How does this work? Do they write some sort of algorithm that allows them to skip the lion's share of the numbers...Like, if it's not divisible by two, then you don't have to test any of the even numbers, and three, and five, and so on, so that you eliminate the need to check say 75-80% of numbers? Anyway, I think this is cool, and as someone else said, math is cool sometimes for its own sake...Its purity and mystery, beauty even.
 
well, its a little more complicated than just seeing what will divide into a possible new prime.

given a number that is 2 to the 21,000,000th power, you're talking about a huge number. How do you represent that in memory? Storing the number alone is 21 megs! So to do calculations on that requires interesting code :D And you have to check all the prime numbers up to that point, so if there is a prime at 2 to the 4,100,203rd -1 you've got another really large number to throw into the equation.

Great stuff! :D

D
 
Originally posted by themadchemist
How does this work? Do they write some sort of algorithm that allows them to skip the lion's share of the numbers...Like, if it's not divisible by two, then you don't have to test any of the even numbers, and three, and five, and so on, so that you eliminate the need to check say 75-80% of numbers? Anyway, I think this is cool, and as someone else said, math is cool sometimes for its own sake...Its purity and mystery, beauty even.
Click to expand...

i'm not a mathematician - and even most phd mathematicians won't be able to answer the factorization question unless they specialize in it - but you don't (or more like can't) do simple systematic divisions. it's just not possible.
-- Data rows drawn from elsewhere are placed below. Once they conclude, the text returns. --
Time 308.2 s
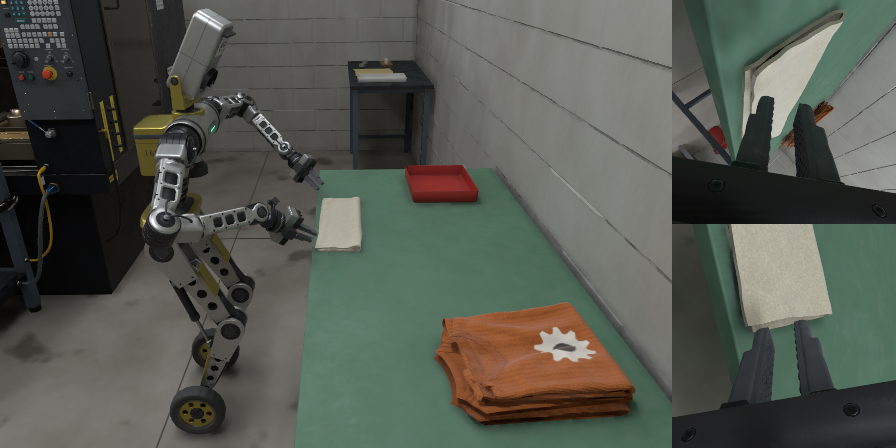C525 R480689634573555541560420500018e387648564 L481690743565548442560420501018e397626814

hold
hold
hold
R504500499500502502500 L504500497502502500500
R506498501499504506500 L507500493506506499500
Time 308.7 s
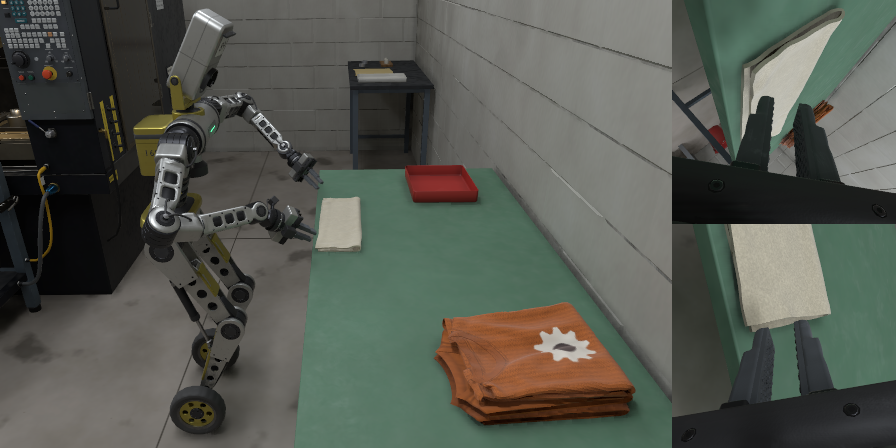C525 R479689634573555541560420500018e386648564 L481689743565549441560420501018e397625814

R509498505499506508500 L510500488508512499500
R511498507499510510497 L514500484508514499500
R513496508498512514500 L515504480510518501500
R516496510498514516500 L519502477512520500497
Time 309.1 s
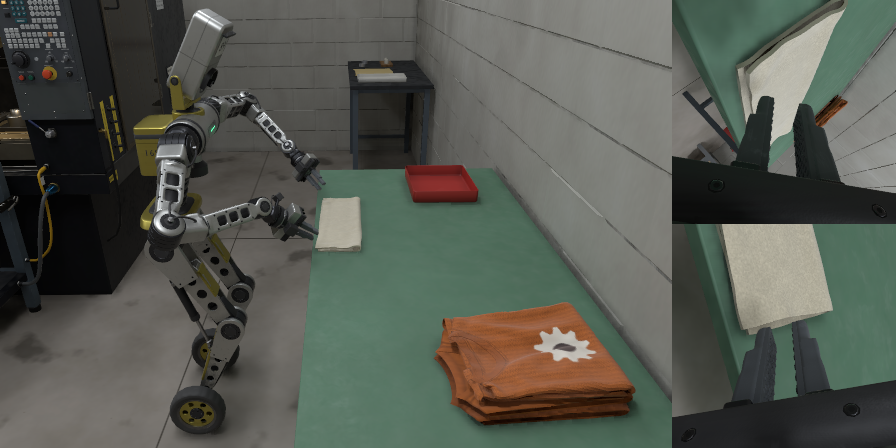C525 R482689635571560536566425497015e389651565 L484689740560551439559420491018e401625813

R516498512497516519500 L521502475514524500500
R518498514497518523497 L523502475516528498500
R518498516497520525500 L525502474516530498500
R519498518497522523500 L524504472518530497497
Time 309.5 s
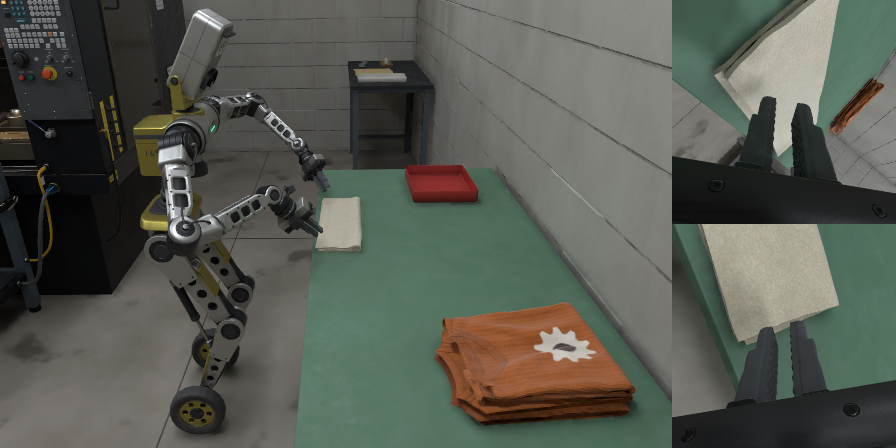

what they do is convert factorization into some other kind of problems - a quick search on google (how to factor a large number?) gave me at least one link mentioning factorization using elliptic curves. i know nothing about elliptic curves, but i do remember it being used in a part of andrew wile's proof of fermat's last theorem...
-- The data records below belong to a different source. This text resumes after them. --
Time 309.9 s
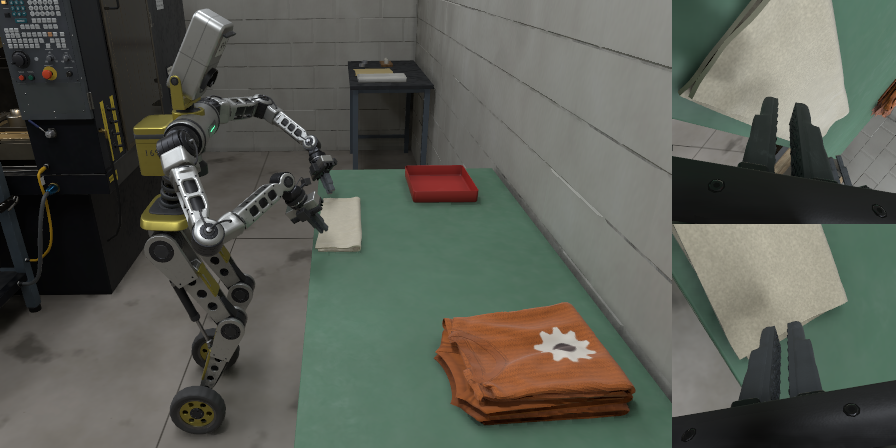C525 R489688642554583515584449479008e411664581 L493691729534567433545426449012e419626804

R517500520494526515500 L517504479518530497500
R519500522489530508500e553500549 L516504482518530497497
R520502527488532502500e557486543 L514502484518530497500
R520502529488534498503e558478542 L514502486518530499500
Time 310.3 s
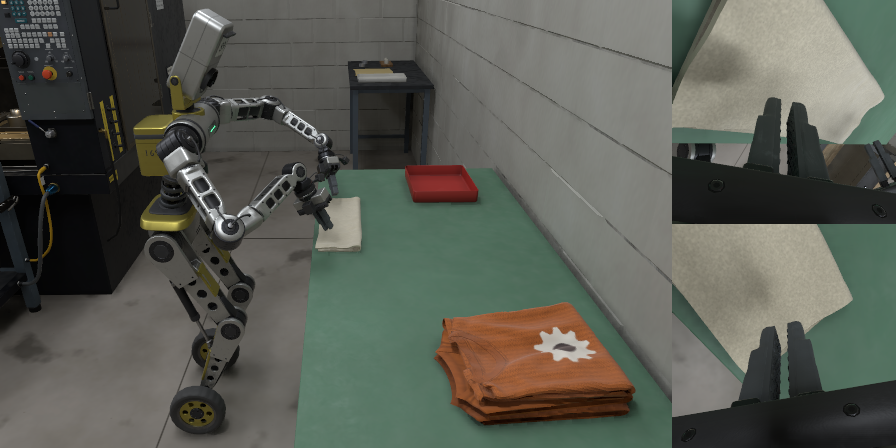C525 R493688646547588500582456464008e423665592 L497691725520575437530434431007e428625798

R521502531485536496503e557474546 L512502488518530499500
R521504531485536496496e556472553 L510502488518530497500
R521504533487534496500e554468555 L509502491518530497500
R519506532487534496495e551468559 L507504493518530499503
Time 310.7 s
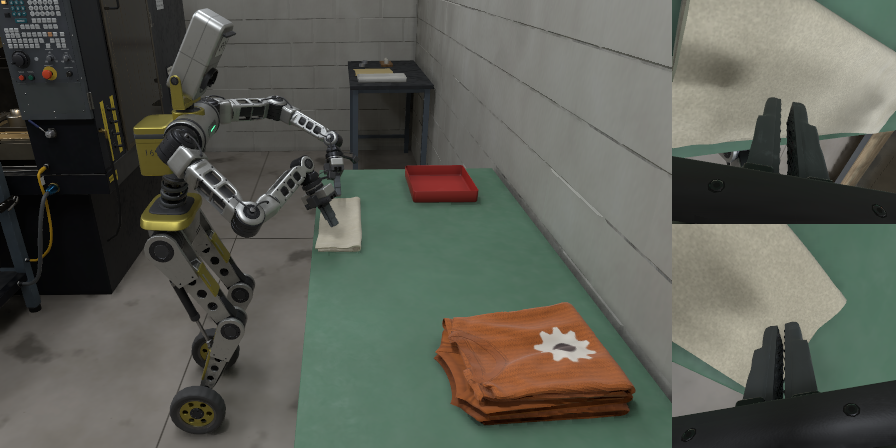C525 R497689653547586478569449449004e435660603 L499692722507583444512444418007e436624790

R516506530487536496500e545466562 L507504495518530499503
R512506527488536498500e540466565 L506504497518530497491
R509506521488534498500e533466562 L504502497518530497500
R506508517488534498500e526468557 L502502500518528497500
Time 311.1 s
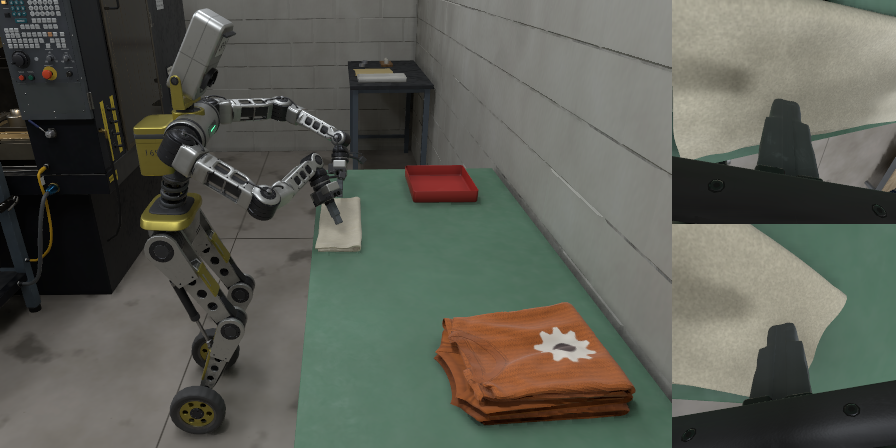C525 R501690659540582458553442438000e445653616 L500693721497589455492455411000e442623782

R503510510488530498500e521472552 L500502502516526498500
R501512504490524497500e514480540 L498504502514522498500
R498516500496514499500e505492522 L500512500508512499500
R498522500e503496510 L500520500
i believe what mathematicians are finding is that there's very subtle but firm connections at a very deep level between different branches of mathematics - even ones seemingly unrelated like number theory and analytic geometry... and often, "impossible" problems/theorems in one branch is connected to another in a different branch...
 
It's really not that hard to make code to search for prime numbers. Infact I even made little scripts to do that years ago.
I think its not hard either to make it search through distributed computers.. efficiency is lower, but lets say that one computer searches prime numbers from a-b another one from b-c etc.
I don't know how they managed handling and storing such big numbers though.
 
Originally posted by Megaquad
It's really not that hard to make code to search for prime numbers. Infact I even made little scripts to do that years ago.
I think its not hard either to make it search through distributed computers.. efficiency is lower, but lets say that one computer searches prime numbers from a-b another one from b-c etc.
I don't know how they managed handling and storing such big numbers though.
Click to expand...

well, these mathematicians aren't really searching for general primes. the numbers are simply too big to "search." at least for this project, what they are doing is testing if a certain type of numbers (mersenne primes, 2^p -1 where p is another large prime number) are actually primes or not.

again, the number is so large that it takes more than the conventional method of simple division to test it. i don't know the details, but i'm 100% sure that they are not distributing candidate divisors between computers to see if it will divide into that number or not. (how else to explain one person given the "credit" as original news indicate?)

doing simple divisions between distributed computers would be like having distributed computers string together random characters and looking for a work of shakespeare to show up. yeah, it will happen eventually but that eventually is such a long time (many orders of magnitude longer than the life of the universe, perhaps...) that it's considered mathematically impossible. (usually defined as anything with probability less than 1 in 10^50 or 10^100.)
 
It seems slightly pointless to try to find such obscure numbers. But, what the heck, more stuff that I can say to make me look smart. ;) :p :D
 
Originally posted by Freakk123
It seems slightly pointless to try to find such obscure numbers. But, what the heck, more stuff that I can say to make me look smart. ;) :p :D
Click to expand...

Actually, these numbers can be very important to the fields of number theory and even cryptography.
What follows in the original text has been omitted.